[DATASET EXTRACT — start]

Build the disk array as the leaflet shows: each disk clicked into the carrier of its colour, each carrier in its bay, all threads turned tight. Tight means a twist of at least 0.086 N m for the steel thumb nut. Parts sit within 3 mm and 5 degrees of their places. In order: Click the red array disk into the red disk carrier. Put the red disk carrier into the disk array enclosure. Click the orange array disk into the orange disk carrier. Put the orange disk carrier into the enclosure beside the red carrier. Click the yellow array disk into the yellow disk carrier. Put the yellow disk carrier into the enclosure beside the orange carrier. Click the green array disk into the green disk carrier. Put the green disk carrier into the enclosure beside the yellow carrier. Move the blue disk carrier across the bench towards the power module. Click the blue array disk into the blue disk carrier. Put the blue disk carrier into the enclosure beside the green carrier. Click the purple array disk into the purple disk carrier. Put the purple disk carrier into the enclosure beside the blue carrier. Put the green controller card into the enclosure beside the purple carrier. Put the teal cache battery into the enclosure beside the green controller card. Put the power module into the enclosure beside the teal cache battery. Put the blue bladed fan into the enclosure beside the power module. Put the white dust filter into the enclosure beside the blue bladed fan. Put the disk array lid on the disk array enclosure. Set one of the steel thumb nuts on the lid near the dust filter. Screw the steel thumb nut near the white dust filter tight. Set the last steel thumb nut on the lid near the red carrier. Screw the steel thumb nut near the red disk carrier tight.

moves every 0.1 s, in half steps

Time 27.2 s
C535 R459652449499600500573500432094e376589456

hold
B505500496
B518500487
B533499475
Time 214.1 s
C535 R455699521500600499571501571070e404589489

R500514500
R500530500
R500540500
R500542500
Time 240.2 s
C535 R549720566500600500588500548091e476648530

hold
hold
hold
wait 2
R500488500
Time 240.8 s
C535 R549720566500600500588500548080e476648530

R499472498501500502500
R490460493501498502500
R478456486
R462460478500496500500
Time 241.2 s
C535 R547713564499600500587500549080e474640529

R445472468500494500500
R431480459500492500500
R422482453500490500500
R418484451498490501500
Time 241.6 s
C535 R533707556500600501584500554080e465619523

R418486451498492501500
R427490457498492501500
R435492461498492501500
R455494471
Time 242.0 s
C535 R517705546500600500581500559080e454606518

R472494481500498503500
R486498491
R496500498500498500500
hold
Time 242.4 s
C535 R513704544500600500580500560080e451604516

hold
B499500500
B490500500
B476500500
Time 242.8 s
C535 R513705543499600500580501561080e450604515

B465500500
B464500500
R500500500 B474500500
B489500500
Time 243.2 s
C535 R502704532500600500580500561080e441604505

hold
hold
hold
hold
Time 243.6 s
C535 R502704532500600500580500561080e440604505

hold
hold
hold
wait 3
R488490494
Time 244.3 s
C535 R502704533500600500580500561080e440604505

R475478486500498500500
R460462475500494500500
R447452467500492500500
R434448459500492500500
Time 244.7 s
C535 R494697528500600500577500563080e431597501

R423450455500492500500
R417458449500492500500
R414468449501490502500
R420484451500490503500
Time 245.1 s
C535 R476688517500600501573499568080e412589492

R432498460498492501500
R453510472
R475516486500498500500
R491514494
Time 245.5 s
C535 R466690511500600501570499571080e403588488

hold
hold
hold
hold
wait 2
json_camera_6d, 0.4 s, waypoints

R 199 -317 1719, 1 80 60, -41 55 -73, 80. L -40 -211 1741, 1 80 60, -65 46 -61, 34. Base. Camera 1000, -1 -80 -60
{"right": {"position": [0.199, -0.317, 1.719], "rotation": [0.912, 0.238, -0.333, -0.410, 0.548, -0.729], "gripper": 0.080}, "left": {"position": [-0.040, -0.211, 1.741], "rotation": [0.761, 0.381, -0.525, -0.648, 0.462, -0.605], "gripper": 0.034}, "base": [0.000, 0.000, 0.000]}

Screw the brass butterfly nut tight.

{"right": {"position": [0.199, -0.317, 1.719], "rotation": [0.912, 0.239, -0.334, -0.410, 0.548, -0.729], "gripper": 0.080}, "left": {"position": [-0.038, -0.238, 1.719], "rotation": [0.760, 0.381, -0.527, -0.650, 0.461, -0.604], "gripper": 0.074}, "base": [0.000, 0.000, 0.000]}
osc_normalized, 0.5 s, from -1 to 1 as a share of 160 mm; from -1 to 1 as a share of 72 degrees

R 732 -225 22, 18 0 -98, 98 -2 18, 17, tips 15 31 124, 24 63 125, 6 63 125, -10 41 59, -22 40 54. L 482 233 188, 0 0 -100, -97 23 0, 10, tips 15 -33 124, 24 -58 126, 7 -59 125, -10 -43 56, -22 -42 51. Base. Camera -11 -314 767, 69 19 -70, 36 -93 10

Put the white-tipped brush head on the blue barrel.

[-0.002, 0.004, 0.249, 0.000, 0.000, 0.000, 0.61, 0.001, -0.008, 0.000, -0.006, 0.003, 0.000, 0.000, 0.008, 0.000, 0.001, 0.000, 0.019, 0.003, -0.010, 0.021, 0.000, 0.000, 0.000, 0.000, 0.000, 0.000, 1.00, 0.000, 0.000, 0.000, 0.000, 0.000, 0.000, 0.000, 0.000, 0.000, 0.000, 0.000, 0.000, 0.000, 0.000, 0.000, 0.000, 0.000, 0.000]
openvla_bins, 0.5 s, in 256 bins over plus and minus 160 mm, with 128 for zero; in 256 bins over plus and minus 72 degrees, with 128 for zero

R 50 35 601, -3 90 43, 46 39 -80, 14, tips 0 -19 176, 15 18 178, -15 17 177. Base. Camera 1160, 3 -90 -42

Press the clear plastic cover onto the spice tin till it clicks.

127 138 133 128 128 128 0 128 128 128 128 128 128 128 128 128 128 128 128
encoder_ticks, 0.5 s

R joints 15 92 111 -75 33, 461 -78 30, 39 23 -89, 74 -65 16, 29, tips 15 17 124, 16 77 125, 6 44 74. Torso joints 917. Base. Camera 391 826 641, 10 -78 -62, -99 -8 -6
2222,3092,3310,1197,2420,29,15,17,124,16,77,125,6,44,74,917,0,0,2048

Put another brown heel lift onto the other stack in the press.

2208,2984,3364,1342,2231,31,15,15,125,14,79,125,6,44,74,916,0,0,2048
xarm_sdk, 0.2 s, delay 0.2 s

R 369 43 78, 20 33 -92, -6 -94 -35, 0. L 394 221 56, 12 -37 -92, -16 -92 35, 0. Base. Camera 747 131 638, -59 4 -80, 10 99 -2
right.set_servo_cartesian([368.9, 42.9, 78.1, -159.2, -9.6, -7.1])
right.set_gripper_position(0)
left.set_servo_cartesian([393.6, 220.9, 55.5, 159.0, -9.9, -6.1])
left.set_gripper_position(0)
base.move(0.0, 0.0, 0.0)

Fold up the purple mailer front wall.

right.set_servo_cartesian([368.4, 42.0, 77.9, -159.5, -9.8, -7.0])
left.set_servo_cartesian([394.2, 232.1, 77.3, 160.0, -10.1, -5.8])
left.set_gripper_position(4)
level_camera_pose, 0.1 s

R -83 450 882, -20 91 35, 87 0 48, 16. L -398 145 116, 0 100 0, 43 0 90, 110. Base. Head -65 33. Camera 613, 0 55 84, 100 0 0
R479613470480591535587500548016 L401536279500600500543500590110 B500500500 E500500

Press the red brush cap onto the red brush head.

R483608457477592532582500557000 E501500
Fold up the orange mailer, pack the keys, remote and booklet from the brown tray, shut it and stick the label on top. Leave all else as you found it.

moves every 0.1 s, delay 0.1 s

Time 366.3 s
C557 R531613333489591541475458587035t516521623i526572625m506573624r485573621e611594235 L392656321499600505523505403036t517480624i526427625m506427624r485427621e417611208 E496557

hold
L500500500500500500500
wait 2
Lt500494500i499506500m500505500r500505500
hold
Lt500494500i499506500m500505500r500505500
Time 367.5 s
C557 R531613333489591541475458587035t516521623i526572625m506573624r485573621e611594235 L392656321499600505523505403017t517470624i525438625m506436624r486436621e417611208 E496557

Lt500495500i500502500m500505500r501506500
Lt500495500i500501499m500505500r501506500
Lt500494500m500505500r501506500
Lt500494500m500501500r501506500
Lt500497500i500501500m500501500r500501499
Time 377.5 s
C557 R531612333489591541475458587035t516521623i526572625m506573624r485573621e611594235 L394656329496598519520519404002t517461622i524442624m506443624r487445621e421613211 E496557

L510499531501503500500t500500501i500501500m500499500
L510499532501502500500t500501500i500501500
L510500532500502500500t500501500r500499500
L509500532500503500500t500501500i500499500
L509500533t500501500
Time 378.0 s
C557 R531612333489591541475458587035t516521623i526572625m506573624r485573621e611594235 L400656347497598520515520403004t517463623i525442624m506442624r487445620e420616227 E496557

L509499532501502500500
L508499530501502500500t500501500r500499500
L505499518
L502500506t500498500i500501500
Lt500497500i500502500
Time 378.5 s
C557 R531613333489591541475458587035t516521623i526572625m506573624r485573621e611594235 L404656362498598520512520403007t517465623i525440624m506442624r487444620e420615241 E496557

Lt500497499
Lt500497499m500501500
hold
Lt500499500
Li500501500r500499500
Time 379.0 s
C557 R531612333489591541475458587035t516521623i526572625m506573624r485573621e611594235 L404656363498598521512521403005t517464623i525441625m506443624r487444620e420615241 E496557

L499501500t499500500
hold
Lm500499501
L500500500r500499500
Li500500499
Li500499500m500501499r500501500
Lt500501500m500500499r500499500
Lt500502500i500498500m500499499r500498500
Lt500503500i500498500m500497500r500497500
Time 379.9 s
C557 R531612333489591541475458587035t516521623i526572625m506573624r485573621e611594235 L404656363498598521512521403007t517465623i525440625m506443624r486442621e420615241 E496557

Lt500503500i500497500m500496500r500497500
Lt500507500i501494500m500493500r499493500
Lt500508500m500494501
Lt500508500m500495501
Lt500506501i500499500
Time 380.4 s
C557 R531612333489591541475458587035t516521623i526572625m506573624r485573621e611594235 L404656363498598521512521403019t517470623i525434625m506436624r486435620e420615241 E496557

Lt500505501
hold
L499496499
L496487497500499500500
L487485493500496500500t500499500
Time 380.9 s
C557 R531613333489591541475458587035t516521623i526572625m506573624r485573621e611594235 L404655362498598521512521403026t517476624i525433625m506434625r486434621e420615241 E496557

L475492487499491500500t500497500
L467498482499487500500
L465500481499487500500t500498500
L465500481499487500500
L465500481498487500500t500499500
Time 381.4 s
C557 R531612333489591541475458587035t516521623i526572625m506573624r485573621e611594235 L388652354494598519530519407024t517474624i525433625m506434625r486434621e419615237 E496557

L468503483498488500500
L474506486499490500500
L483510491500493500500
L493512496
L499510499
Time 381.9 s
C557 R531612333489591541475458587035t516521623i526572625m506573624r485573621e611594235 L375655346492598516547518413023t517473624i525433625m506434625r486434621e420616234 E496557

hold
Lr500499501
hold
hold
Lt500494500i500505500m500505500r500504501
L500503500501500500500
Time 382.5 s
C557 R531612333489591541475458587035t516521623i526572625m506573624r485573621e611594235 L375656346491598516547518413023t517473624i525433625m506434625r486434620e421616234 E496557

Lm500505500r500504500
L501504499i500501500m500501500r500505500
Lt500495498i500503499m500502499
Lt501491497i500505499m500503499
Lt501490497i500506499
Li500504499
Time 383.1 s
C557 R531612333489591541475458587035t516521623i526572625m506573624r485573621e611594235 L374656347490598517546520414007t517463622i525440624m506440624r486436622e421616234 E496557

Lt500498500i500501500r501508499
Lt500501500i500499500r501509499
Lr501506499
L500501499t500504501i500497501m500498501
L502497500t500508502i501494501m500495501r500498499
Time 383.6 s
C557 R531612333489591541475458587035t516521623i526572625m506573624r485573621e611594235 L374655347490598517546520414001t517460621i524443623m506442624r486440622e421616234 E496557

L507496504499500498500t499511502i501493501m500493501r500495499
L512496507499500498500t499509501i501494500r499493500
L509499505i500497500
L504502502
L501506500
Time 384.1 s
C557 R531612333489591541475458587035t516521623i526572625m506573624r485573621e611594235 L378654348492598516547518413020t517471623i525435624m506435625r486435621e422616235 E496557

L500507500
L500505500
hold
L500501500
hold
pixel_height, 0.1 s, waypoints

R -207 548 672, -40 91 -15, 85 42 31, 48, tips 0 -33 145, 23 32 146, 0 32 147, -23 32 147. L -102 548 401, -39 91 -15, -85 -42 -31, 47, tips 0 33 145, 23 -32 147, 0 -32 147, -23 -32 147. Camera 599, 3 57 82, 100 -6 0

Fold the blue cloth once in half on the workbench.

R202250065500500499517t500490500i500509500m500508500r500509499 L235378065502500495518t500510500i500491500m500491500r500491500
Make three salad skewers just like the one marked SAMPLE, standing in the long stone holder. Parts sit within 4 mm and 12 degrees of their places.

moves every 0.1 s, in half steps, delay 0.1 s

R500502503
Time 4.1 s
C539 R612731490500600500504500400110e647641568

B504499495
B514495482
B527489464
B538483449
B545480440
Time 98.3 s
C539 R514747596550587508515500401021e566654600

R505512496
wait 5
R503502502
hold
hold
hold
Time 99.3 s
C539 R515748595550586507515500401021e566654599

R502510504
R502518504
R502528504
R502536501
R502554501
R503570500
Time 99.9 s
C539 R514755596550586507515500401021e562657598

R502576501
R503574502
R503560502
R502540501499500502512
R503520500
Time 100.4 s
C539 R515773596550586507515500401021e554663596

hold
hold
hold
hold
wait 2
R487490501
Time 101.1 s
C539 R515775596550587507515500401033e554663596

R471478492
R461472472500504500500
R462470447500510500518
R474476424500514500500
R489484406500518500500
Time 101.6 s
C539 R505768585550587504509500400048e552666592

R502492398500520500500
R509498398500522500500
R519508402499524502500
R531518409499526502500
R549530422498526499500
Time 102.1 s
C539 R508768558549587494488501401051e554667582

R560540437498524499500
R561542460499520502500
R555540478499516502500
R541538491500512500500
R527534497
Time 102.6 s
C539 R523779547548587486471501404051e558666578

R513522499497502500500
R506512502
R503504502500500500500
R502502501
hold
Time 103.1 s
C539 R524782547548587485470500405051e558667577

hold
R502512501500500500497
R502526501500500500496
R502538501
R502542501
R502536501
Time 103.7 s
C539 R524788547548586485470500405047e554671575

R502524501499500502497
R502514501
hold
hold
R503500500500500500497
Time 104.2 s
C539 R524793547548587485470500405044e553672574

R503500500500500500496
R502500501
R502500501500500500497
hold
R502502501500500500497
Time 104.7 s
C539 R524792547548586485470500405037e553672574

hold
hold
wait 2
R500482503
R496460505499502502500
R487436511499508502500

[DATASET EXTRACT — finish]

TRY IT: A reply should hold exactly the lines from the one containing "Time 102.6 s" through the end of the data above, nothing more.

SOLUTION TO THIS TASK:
Time 102.6 s
C539 R523779547548587486471501404051e558666578

R513522499497502500500
R506512502
R503504502500500500500
R502502501
hold
Time 103.1 s
C539 R524782547548587485470500405051e558667577

hold
R502512501500500500497
R502526501500500500496
R502538501
R502542501
R502536501
Time 103.7 s
C539 R524788547548586485470500405047e554671575

R502524501499500502497
R502514501
hold
hold
R503500500500500500497
Time 104.2 s
C539 R524793547548587485470500405044e553672574

R503500500500500500496
R502500501
R502500501500500500497
hold
R502502501500500500497
Time 104.7 s
C539 R524792547548586485470500405037e553672574

hold
hold
wait 2
R500482503
R496460505499502502500
R487436511499508502500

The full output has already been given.